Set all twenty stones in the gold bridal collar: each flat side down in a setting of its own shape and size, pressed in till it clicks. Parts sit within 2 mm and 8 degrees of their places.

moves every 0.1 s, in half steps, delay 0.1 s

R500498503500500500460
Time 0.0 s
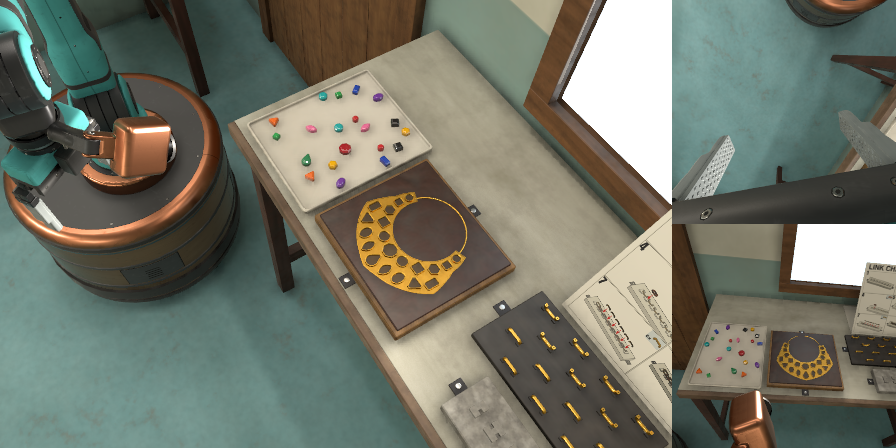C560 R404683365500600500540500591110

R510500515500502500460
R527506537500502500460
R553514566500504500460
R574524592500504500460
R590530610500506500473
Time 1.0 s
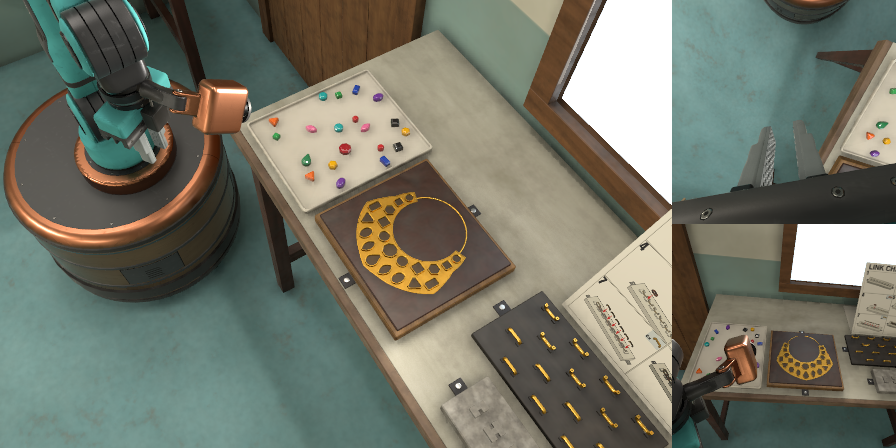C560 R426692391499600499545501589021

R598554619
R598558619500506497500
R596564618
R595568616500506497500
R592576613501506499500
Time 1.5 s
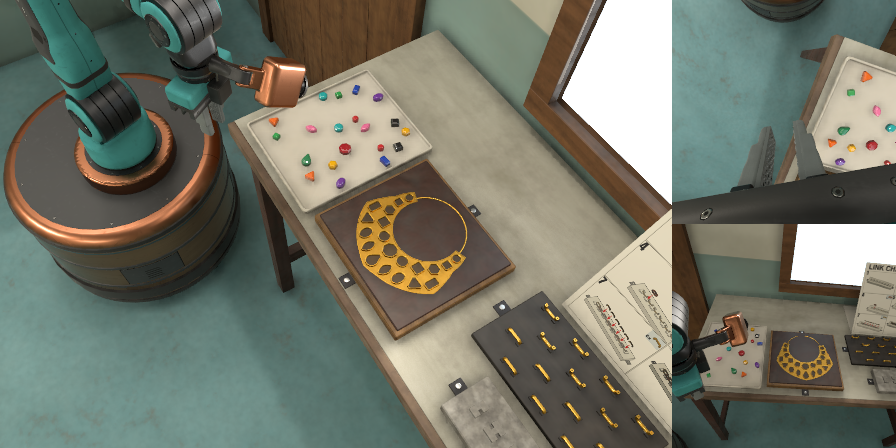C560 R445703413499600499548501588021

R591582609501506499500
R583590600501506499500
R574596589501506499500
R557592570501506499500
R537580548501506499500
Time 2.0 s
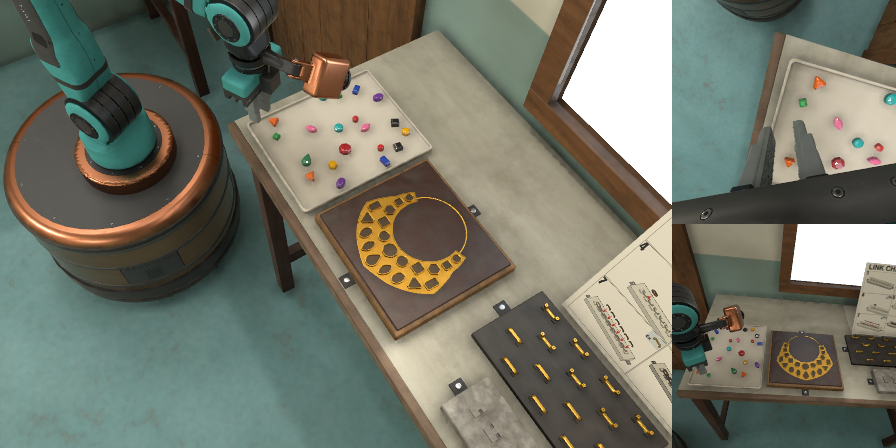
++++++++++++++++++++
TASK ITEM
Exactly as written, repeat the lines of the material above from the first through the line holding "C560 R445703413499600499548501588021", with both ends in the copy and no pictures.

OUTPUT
Set all twenty stones in the gold bridal collar: each flat side down in a setting of its own shape and size, pressed in till it clicks. Parts sit within 2 mm and 8 degrees of their places.

moves every 0.1 s, in half steps, delay 0.1 s

R500498503500500500460
Time 0.0 s
C560 R404683365500600500540500591110

R510500515500502500460
R527506537500502500460
R553514566500504500460
R574524592500504500460
R590530610500506500473
Time 1.0 s
C560 R426692391499600499545501589021

R598554619
R598558619500506497500
R596564618
R595568616500506497500
R592576613501506499500
Time 1.5 s
C560 R445703413499600499548501588021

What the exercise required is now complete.